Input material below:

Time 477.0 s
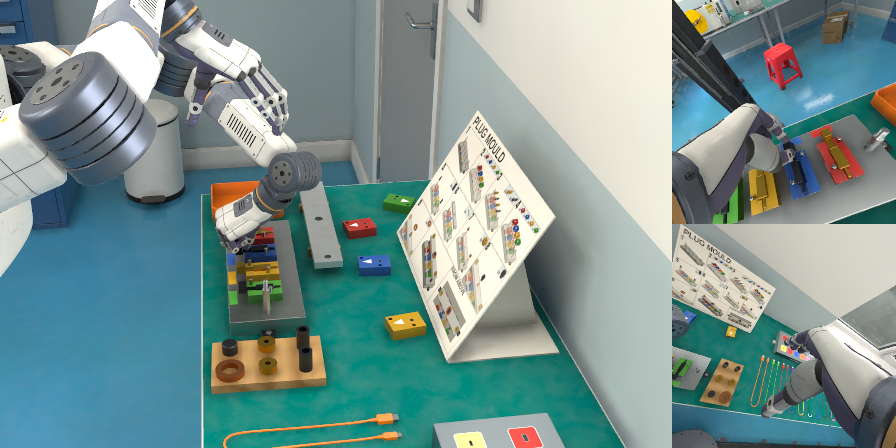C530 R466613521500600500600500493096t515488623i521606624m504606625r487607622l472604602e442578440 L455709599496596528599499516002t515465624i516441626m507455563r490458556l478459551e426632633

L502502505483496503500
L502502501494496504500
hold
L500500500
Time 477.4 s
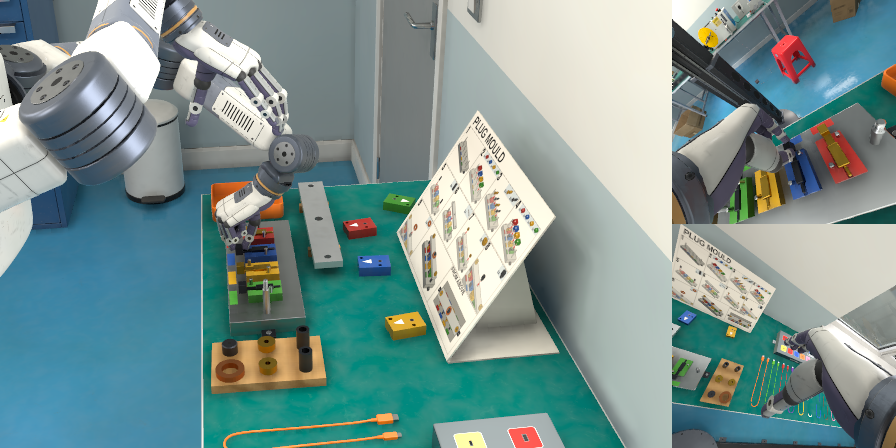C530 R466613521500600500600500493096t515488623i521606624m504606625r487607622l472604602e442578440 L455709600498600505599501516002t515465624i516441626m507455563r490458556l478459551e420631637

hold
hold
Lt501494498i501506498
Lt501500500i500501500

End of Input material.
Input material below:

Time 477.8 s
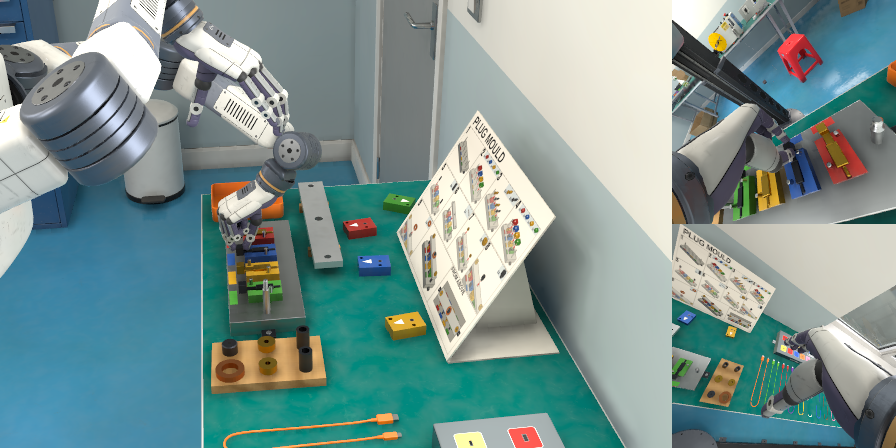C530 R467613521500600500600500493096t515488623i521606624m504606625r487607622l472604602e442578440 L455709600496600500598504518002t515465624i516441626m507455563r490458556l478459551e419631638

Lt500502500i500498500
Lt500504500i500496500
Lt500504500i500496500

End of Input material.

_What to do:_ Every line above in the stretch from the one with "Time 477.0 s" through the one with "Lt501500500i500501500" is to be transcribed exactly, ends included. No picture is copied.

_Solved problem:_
Time 477.0 s
C530 R466613521500600500600500493096t515488623i521606624m504606625r487607622l472604602e442578440 L455709599496596528599499516002t515465624i516441626m507455563r490458556l478459551e426632633

L502502505483496503500
L502502501494496504500
hold
L500500500
Time 477.4 s
C530 R466613521500600500600500493096t515488623i521606624m504606625r487607622l472604602e442578440 L455709600498600505599501516002t515465624i516441626m507455563r490458556l478459551e420631637

hold
hold
Lt501494498i501506498
Lt501500500i500501500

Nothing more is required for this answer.